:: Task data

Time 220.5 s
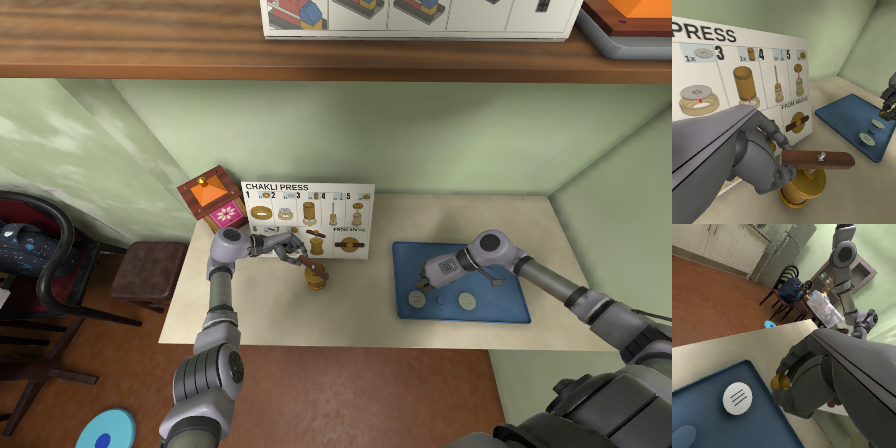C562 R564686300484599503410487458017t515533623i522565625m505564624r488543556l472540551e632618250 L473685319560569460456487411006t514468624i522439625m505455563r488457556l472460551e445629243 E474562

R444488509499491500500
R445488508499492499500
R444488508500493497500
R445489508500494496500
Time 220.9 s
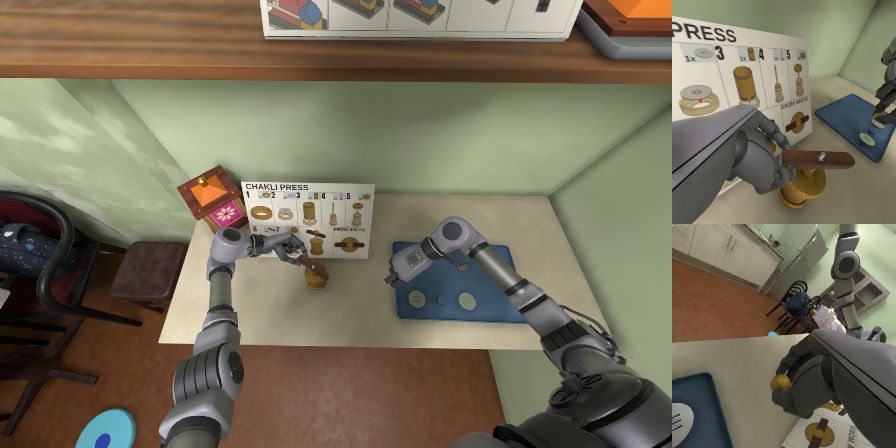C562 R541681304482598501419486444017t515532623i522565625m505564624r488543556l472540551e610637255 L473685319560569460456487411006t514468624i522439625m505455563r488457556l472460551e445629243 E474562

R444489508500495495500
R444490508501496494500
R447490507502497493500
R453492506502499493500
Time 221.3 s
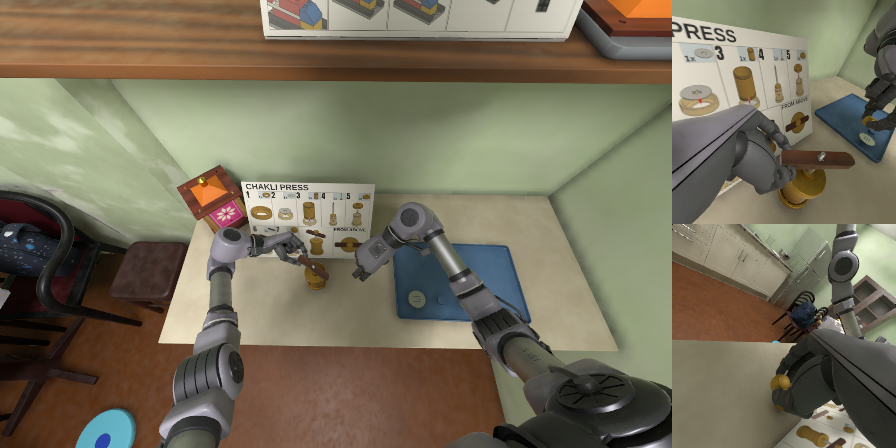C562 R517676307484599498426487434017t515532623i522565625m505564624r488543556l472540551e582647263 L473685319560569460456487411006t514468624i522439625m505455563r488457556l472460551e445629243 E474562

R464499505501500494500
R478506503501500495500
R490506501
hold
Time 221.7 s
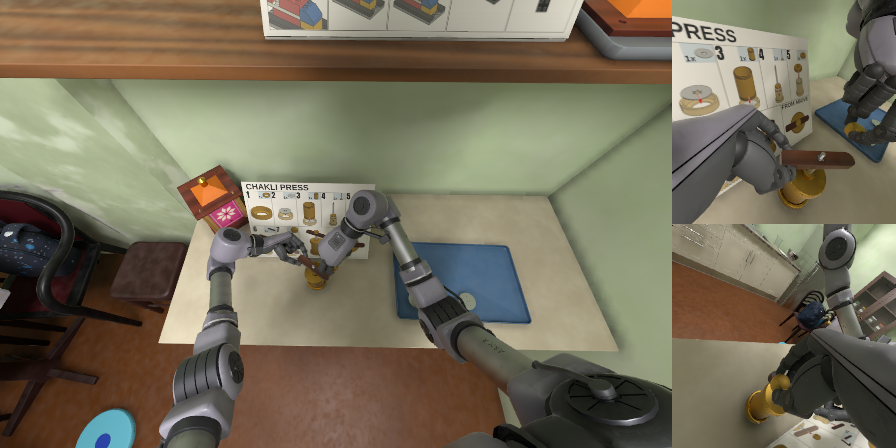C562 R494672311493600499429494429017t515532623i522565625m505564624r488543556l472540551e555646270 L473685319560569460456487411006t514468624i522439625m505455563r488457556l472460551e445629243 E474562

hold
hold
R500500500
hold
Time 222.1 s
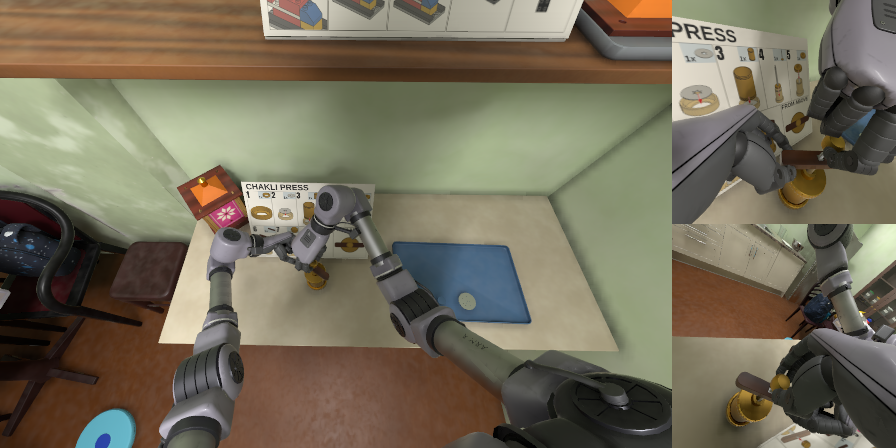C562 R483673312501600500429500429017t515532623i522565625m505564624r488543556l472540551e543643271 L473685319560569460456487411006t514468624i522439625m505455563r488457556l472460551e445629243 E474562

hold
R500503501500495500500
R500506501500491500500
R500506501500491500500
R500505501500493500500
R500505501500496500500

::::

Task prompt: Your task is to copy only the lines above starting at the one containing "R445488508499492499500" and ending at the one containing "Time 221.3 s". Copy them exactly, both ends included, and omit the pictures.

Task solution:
R445488508499492499500
R444488508500493497500
R445489508500494496500
Time 220.9 s
C562 R541681304482598501419486444017t515532623i522565625m505564624r488543556l472540551e610637255 L473685319560569460456487411006t514468624i522439625m505455563r488457556l472460551e445629243 E474562

R444489508500495495500
R444490508501496494500
R447490507502497493500
R453492506502499493500
Time 221.3 s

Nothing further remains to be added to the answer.